Сахаров поразил многих американских читателей своих «Воспоминаний», назвав отношение американских коллег к Теллеру «несправедливым и даже неблагородным». И это, разумеется, не потому, что к большинству американских физиков в данном случае присоединилась газета «Правда», согласно которой Теллер «обвинил в измене своего коллегу Р. Оппенгеймера за то, что тот выступил против дальнейшей разработки ядерного оружия»133.
Сахаров видел ситуацию иначе. В конце 1940-х годов Оппенгеймер пытался затормозить работу над американской водородной бомбой, считая, что в этом случае и СССР не будет создавать свое сверхоружие (и не ведая, что Сахаров и его коллеги уже приступили к термоядерным исследованиям). Теллер же совершенно не доверял Сталину и считал, что лишь американская военная мощь способна удержать СССР от экспансии. Поэтому он призывал к скорейшему созданию термоядерного оружия.
По мнению Сахарова, в этом «трагическом столкновении двух выдающихся людей» оба заслуживают равного уважения, поскольку «каждый из них был убежден, что на его стороне правда, и был морально обязан идти ради этой правды до конца». В пользу позиции Оппенгеймера у Сахарова нашлось лишь то, что она «была не бессмысленна», поскольку первыми о водородной бомбе заговорили американцы. Но исторически и политически Сахаров фактически согласился с точкой зрения Теллера. Личный опыт «отца» советской водородной бомбы говорил ему, что советские руководители «ни в коем случае не отказались бы» от создания нового оружия: «Любые американские шаги временного или постоянного отказа от разработки термоядерного оружия были бы расценены Сталиным либо как хитроумный, обманный, отвлекающий маневр, либо как проявление глупости или слабости.
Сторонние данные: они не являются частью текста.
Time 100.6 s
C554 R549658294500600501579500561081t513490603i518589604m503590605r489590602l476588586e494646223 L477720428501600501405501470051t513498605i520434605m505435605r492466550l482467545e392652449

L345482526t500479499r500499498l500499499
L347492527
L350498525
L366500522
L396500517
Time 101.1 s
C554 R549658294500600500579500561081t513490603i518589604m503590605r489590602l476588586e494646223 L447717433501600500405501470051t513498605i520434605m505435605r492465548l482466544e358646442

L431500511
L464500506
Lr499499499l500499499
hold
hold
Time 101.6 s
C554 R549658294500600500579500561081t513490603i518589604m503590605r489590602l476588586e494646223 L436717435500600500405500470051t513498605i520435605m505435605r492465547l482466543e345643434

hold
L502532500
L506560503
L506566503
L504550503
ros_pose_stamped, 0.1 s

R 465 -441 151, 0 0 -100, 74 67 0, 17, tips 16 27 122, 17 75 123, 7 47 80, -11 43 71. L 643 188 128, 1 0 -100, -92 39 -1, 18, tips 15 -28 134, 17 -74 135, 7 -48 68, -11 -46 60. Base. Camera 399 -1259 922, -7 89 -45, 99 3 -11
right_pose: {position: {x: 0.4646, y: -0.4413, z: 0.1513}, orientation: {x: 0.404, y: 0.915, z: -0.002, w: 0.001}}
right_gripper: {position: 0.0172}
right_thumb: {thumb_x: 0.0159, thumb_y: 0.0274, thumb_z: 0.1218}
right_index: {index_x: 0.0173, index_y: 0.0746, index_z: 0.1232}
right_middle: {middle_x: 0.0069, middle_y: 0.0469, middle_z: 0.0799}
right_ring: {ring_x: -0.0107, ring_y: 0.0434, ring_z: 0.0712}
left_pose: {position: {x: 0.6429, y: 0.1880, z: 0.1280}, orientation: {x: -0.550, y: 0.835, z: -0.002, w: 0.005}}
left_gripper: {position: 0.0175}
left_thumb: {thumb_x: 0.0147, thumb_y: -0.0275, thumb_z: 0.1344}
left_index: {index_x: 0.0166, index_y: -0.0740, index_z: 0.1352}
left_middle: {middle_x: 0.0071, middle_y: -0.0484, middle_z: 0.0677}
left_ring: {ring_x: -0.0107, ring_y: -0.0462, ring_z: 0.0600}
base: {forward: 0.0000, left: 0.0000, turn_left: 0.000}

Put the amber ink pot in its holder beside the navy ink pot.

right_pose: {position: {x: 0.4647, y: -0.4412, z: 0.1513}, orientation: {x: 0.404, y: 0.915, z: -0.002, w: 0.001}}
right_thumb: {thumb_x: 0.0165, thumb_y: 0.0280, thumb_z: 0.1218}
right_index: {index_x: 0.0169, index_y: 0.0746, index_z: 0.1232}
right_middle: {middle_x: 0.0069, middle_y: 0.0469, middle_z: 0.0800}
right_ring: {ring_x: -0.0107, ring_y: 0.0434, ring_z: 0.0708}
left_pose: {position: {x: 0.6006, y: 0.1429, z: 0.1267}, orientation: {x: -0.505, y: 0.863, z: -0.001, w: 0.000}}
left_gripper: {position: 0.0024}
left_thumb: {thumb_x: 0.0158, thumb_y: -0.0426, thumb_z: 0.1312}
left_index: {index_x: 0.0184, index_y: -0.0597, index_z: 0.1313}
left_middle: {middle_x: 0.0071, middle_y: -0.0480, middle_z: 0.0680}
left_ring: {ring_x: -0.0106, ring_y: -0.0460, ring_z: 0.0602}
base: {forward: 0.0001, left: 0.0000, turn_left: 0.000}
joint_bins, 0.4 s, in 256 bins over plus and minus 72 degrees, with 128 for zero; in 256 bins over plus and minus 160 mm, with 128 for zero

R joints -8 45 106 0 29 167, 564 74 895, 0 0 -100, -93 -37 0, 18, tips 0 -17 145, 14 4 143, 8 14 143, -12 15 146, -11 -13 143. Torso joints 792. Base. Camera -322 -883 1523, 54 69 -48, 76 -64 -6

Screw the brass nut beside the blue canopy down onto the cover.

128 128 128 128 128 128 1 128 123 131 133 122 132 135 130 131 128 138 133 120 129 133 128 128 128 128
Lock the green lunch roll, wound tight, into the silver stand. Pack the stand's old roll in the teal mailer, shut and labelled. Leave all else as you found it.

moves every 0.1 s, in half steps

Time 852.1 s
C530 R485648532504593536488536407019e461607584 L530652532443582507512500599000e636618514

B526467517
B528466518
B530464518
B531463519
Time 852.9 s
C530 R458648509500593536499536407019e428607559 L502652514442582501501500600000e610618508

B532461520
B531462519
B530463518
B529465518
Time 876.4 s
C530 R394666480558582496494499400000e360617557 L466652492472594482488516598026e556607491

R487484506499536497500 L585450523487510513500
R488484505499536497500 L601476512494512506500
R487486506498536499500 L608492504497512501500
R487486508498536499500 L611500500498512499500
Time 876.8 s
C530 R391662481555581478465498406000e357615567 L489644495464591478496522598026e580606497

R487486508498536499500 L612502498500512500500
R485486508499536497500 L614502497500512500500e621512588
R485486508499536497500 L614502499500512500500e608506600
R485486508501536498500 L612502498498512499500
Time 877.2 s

В обоих случаях реакция была бы однозначной — в ловушку не попадаться, а глупостью противника немедленно воспользоваться».
Сахаров дважды расходился с Теллером в принципиально важных вопросах — о ядерных испытаниях в атмосфере в конце 1950-х годов (когда он еще считал себя всецело преданным советской власти) и о противоракетной обороне в 1980-е годы (когда уже был главным советским диссидентом). Но эти разногласия в двух важных проблемах не повлияли на согласие в третьей, для чего у Сахарова были веские причины — его личный опыт обращения с советскими руководителями и профессиональное знание сферы стратегического оружия. Такое же, как у него, сочетание профессионального и морального он предполагал в своих далеких американских коллегах.
Теллер не делал Оппенгеймеру скидок, когда публично и прямо высказал свое мнение о нем, начав с того, что уверен в лояльности своего коллеги Соединенным Штатам, уверен в том, что тот никоим образом не хотел принести вред своей стране. Однако, по мнению Теллера, непостижимо иррациональные поступки Оппенгеймера в прошлом делают его участие в выработке государственной стратегии рискованным для национальной безопасности. Жизненные интересы своей приемной родины Теллер ставил выше интересов своего коллеги — американца по рождению.
Беда, однако, в том, что мало кто поверил в такой мотив Теллера. Своим пониманием жизненных интересов страны он слишком отличался от коллег, также размышлявших о возможности ядерного мира и о способах предотвратить войну. Все они думали о шахматной партии мировой политики, в которой соперником США выступал Советский Союз. Что на уме руководителей этой закрытой страны, было неясно, но без какого-то представления об их целях и возможных средствах вообще нельзя предвидеть ответные ходы соперника. Оппенгеймер, к примеру, в мае 1945 года обращал внимание вершителей американской ядерной политики, что «Россия всегда была очень благожелательно настроена к науке», и предлагал поделиться с ней общей информацией о ядерном оружии134.
Теллер держался совсем другого взгляда. По его мнению, Сталин нарушил бы любые правила шахматной игры, если бы счел это выгодным для себя. Может, например, устроить «китайскую ничью», смахнув фигуры с доски, а то и просто — под шахматной доской — пырнуть ножом. Соблюдать правила он станет только под угрозой возмездия.
Такую позицию Теллера многие считали «антисоветской паранойей», а поскольку в других отношениях Теллер проявлял здравомыслие, не верили в его искренность. Им легче было предположить, что своим суперантисоветизмом Теллер прикрывает какие-то личные цели — зависть славе Оппенгеймера, желание отомстить ему за то, что тот его недооценивал, нездоровое пристрастие к большим взрывам, стремление войти в мировую историю, желание иметь устойчивое государственное финансирование для своих научных развлечений. Таким образом, самостоятельное и последовательное инакомыслие Теллера привело к его трагедии — внешней трагедии практического одиночества.